Dans un texte que nous publierons dans le numéro 2 de Kometa (prévu fin janvier), l’écrivain Sacha Filipenko écrit ceci :
«La douleur ne lâche pas Minsk. Qui arrête-t-on? N’importe qui ! Telle est la logique des répressions : zéro logique, tout le monde doit avoir peur. Pendant que vous admirez la perspective de l’Indépendance et le siège de l’Académie des sciences, les arrestations peuvent se produire n’importe où: dans l’Académie-même, dans le cinéma Octobre juste en face, dans l’Académie des Beaux-Arts derrière votre dos… Pendant que vous vous délectez de l’architecture soviétique, soyez vigilants! Si un minibus Volkswagen aux vitres teintées s’arrête près de vous, c’est qu’ils vont arrêter quelqu’un (vous peut-être). Regardez bien derrière vous et fuyez à toutes jambes.»
Comme un texte prémonitoire, ce qu’il a écrit il y a quelques jours vient de se réaliser.
Ce jeudi midi, Sacha Filipenko nous apprend que son père a été kidnappé ce matin par sept hommes armés à son domicile à Minsk, au Bélarus. Sacha Filipenko, exilé en Suisse, est une des plumes de Kometa. Et c’est une des missions de notre revue: publier des auteurs en exil ou menacés dans leur pays.

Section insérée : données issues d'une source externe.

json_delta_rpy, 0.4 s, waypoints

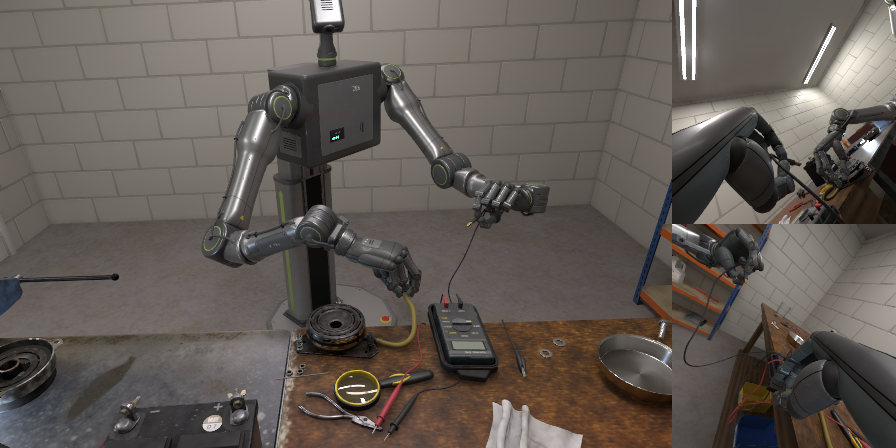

L’écrivain nous dit, par mail: «Ce matin, sept personnes armés de mitrailleuses ont fait effraction chez mes parents. Mes parents ont été jetés à terre. Il a 62 ans, elle 60. Les hommes armés ont passé les menottes à mon père, comme à un vulgaire criminel. Ils ont fouillé l’appartement, tout retourné, pris les ordinateurs, les téléphones. Mon père a été emmené. Je n’ai aucune idée d’où il se trouve. En partant, ils ont dit à ma mère: «Tu peux remercier ton fils!».
Tout ceci a eu lieu sans cadre légal. Un «kidnapping», résume Sacha Filipenko, qui parle aussi de «prise d’otage». L’auteur bélarusse ajoute qu’il est «important» de faire savoir ce qui s’est passé. «On ne peut pas kidnapper les gens. On ne peut pas kidnapper les parents des écrivains et des journalistes pour les obliger à se taire. Il est évident qu'ils font pression sur moi pour que j'arrête de parler dans la presse européenne. Pour que vous, par exemple, ne publiiez pas mon article.»